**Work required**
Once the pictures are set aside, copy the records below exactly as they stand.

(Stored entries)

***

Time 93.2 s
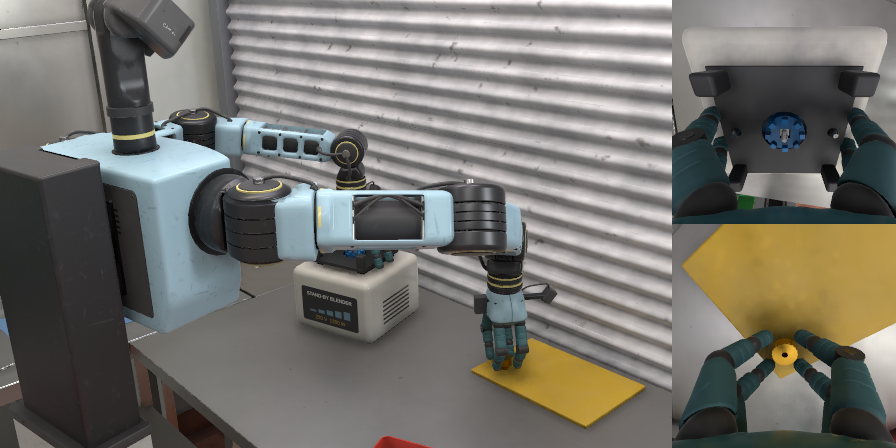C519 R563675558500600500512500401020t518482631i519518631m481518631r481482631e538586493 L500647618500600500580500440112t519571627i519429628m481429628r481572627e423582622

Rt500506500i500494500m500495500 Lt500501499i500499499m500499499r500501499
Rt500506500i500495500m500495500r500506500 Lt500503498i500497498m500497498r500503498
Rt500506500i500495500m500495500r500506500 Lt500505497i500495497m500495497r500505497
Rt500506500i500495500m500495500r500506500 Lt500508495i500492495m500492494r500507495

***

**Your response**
Time 93.2 s
C519 R563675558500600500512500401020t518482631i519518631m481518631r481482631e538586493 L500647618500600500580500440112t519571627i519429628m481429628r481572627e423582622

Rt500506500i500494500m500495500 Lt500501499i500499499m500499499r500501499
Rt500506500i500495500m500495500r500506500 Lt500503498i500497498m500497498r500503498
Rt500506500i500495500m500495500r500506500 Lt500505497i500495497m500495497r500505497
Rt500506500i500495500m500495500r500506500 Lt500508495i500492495m500492494r500507495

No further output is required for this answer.